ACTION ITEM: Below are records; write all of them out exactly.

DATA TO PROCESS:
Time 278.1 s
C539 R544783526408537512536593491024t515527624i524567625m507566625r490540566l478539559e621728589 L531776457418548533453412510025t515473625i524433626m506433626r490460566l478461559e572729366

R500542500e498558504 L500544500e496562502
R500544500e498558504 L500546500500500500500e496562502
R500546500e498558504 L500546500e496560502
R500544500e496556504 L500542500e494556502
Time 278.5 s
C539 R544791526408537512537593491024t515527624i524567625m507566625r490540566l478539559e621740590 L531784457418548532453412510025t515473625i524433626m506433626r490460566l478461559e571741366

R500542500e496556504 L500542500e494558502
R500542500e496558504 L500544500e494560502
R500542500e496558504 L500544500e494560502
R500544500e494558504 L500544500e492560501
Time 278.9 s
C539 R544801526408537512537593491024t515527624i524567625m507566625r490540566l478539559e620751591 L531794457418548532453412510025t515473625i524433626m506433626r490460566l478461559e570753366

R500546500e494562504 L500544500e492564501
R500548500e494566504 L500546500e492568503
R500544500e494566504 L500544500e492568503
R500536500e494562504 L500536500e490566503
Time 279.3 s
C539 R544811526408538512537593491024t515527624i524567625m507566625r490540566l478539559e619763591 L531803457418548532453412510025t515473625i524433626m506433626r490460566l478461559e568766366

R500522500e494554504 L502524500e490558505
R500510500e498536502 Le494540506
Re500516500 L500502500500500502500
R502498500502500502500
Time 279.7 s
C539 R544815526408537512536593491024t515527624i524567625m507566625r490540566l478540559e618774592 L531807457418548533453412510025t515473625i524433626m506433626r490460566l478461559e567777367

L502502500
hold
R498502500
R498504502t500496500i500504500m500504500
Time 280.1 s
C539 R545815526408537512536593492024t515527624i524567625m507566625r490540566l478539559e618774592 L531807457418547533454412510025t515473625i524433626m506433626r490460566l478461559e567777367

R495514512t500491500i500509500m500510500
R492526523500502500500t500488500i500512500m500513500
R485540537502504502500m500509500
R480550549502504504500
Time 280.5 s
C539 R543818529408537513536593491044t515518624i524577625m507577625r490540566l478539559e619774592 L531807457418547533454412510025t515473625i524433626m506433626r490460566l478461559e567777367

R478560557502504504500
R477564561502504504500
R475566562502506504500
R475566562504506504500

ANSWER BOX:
Time 278.1 s
C539 R544783526408537512536593491024t515527624i524567625m507566625r490540566l478539559e621728589 L531776457418548533453412510025t515473625i524433626m506433626r490460566l478461559e572729366

R500542500e498558504 L500544500e496562502
R500544500e498558504 L500546500500500500500e496562502
R500546500e498558504 L500546500e496560502
R500544500e496556504 L500542500e494556502
Time 278.5 s
C539 R544791526408537512537593491024t515527624i524567625m507566625r490540566l478539559e621740590 L531784457418548532453412510025t515473625i524433626m506433626r490460566l478461559e571741366

R500542500e496556504 L500542500e494558502
R500542500e496558504 L500544500e494560502
R500542500e496558504 L500544500e494560502
R500544500e494558504 L500544500e492560501
Time 278.9 s
C539 R544801526408537512537593491024t515527624i524567625m507566625r490540566l478539559e620751591 L531794457418548532453412510025t515473625i524433626m506433626r490460566l478461559e570753366

R500546500e494562504 L500544500e492564501
R500548500e494566504 L500546500e492568503
R500544500e494566504 L500544500e492568503
R500536500e494562504 L500536500e490566503
Time 279.3 s
C539 R544811526408538512537593491024t515527624i524567625m507566625r490540566l478539559e619763591 L531803457418548532453412510025t515473625i524433626m506433626r490460566l478461559e568766366

R500522500e494554504 L502524500e490558505
R500510500e498536502 Le494540506
Re500516500 L500502500500500502500
R502498500502500502500
Time 279.7 s
C539 R544815526408537512536593491024t515527624i524567625m507566625r490540566l478540559e618774592 L531807457418548533453412510025t515473625i524433626m506433626r490460566l478461559e567777367

L502502500
hold
R498502500
R498504502t500496500i500504500m500504500
Time 280.1 s
C539 R545815526408537512536593492024t515527624i524567625m507566625r490540566l478539559e618774592 L531807457418547533454412510025t515473625i524433626m506433626r490460566l478461559e567777367

R495514512t500491500i500509500m500510500
R492526523500502500500t500488500i500512500m500513500
R485540537502504502500m500509500
R480550549502504504500
Time 280.5 s
C539 R543818529408537513536593491044t515518624i524577625m507577625r490540566l478539559e619774592 L531807457418547533454412510025t515473625i524433626m506433626r490460566l478461559e567777367

R478560557502504504500
R477564561502504504500
R475566562502506504500
R475566562504506504500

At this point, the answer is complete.